BARNES, "Thou shalt take ... - Better as in the margin. Thou shalt by thine own fault forfeit the privileges of a holy nation.

CLARKE, "Thou shalt take ... - Better as in the margin. Thou shalt by thine own fault forfeit the privileges of a holy nation.

GILL, "And thou shalt take thine inheritance in thyself in the sight of the Heathen,.... No longer be the inheritance of God, but their own; and not have God to be their portion and inheritance, but themselves; and a poor portion and inheritance that must be, being in captivity, poverty, and distress; enjoying neither their civil nor religious liberties, as heretofore; it would be now manifest to the Heathens that they were forsaken of God, and left to themselves.

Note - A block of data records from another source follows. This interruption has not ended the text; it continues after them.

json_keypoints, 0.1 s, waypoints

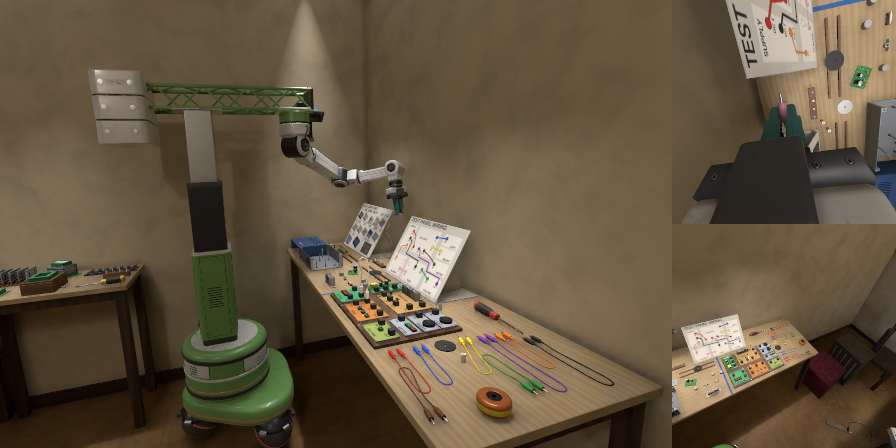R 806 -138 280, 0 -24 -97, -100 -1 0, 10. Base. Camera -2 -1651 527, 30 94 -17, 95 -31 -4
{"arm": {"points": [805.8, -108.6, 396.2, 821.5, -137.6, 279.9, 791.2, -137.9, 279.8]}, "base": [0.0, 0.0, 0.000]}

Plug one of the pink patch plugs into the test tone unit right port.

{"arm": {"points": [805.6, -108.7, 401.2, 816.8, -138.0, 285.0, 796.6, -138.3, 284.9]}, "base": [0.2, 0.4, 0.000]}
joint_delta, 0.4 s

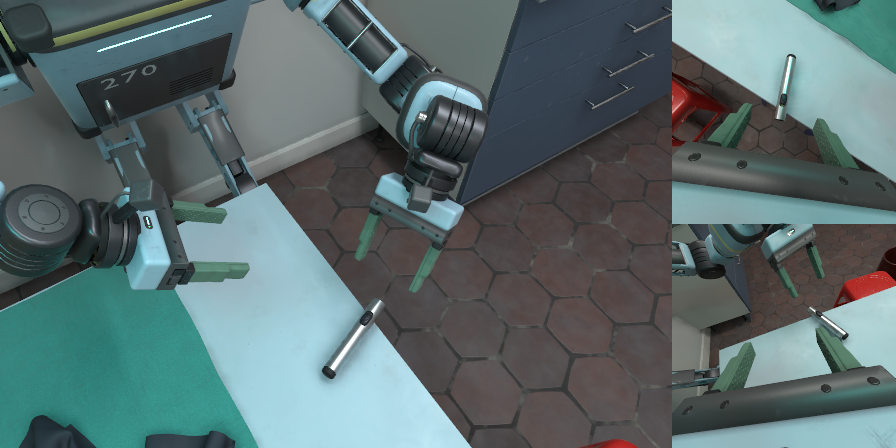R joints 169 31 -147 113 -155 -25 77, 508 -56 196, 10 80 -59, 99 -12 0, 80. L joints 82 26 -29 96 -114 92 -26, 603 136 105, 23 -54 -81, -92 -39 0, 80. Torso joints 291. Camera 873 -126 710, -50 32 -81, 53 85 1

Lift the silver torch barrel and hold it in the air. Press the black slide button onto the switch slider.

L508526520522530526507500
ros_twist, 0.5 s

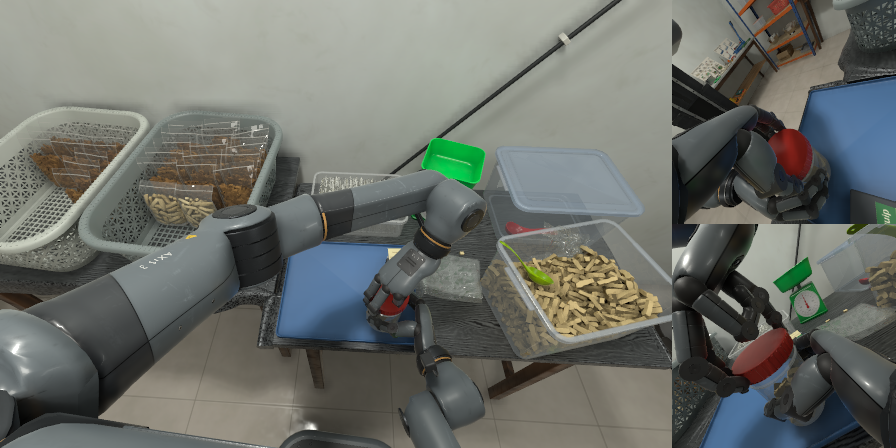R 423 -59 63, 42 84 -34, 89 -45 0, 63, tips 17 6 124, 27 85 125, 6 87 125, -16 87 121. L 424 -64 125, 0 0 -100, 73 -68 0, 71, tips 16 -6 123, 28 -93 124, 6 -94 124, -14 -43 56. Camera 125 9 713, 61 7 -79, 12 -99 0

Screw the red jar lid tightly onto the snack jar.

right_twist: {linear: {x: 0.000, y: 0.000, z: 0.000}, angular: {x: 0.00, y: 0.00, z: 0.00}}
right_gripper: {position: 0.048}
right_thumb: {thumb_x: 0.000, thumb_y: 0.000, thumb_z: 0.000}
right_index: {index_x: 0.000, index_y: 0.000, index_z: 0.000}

Some render it, "and thou shalt be profaned, or polluted in thyself" (e); shalt be known to be so to thyself, as well as appear so to others. The Targum is, "I will be sanctified in thee before the people:'' and thou shalt know that I am the Lord; able to do what I say; faithful to my word; omniscient, omnipresent, and omnipotent; and this thou shalt not only know, but own and acknowledge, when these calamities take place, and have their effect.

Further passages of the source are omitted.